16] This Court has time and again emphasized the need of citing judgments which may be against the interest of client by rising to the occasion as an officer of the Court. The case of Heena Nikhil Dharia vs. Kokilaben Kirtikumar Nayak reported in (2017) 2 Bom CR 65 is one of such case where single judge of this Court (G. S Patel, J.) in his distinctive style observed as under:
“35. Wholly unrelated to any preliminary issue or the question of limitation, or to any estate, partition or administration action, is the decision of AM Khanwilkar J. (as he then was) in Chandrakant Govind Sutar v. MK Associates [2003 (1) Mh.L.J. 1011] Counsel for the petitioner raised certain contentions on the maintainability of a civil revision application. Khanwilkar J. pronounced his judgement in open Court, finding for the petitioner. Immediately thereafter, counsel for the petitioner brought to the Court’s notice that certain relevant decisions on maintainability had not been placed. He requested that the judgement be not signed and instead kept for re-hearing on the question of maintainability. At that fresh hearing, petitioner’s counsel placed decisions that clinched the issue — against the petitioner. The civil revision application was dismissed. The counsel in question was A.S. Oka, now Mr. Justice Oka, and this is what Khanwilkar J. was moved to observe in the concluding paragraph of his judgement:
9. While parting I would like to make a special mention regarding the fairness of Mr. Oka, Advocate. He conducted the matter with a sense of detachment. In his own inimitable style he did the wonderful act of balancing of his duty to his client and as an officer of the Court concerned in the administration of justice.

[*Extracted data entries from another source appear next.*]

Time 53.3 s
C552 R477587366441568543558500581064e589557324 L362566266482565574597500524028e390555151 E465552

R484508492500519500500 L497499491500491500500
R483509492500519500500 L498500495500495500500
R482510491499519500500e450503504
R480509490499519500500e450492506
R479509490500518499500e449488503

He has fully discharged his overriding duty to the Court to the standards of his profession, and to the public, by not withholding authorities which go against his client. As Lord Denning MR in Randel v. W. (1996) 3 All E. R. 657 observed:
“Counsel has time and again to choose between his duty to his client and his duty to the Court. This is a conflict often difficult to resolve; and he should not be under pressure to decide it wrongly. Whereas when the Advocate puts his first duty to the Court, he has nothing to fear. But it is a mistake to suppose that he (the Advocate) is the mouthpiece of his client to say what he wants. The Code which obligates the Advocate to disregard the instructions of his client, if they conflict with his duty to the Court, is not a code of law — it is a code of honour. If he breaks it, he is offending against the rules of the profession and is subject to its discipline.”
This view is quoted with approval by the Apex Court in Re. T.V. Choudhary,  3 SCR 146 (E.S. Reddi v. Chief Secretary, Government of AP).”
17] In view of aforesaid facts and circumstances, the petitioners having surrendered late and having been convicted under the Special Acts namely the Railways Act and the Protection of Public Properties Act which in the context of other offences alleged against the petitioners become serious offences are not eligible for being released on emergency parole.
18] We are therefore satisfied that there is no merit in the petition and the same is dismissed. Rule is discharged.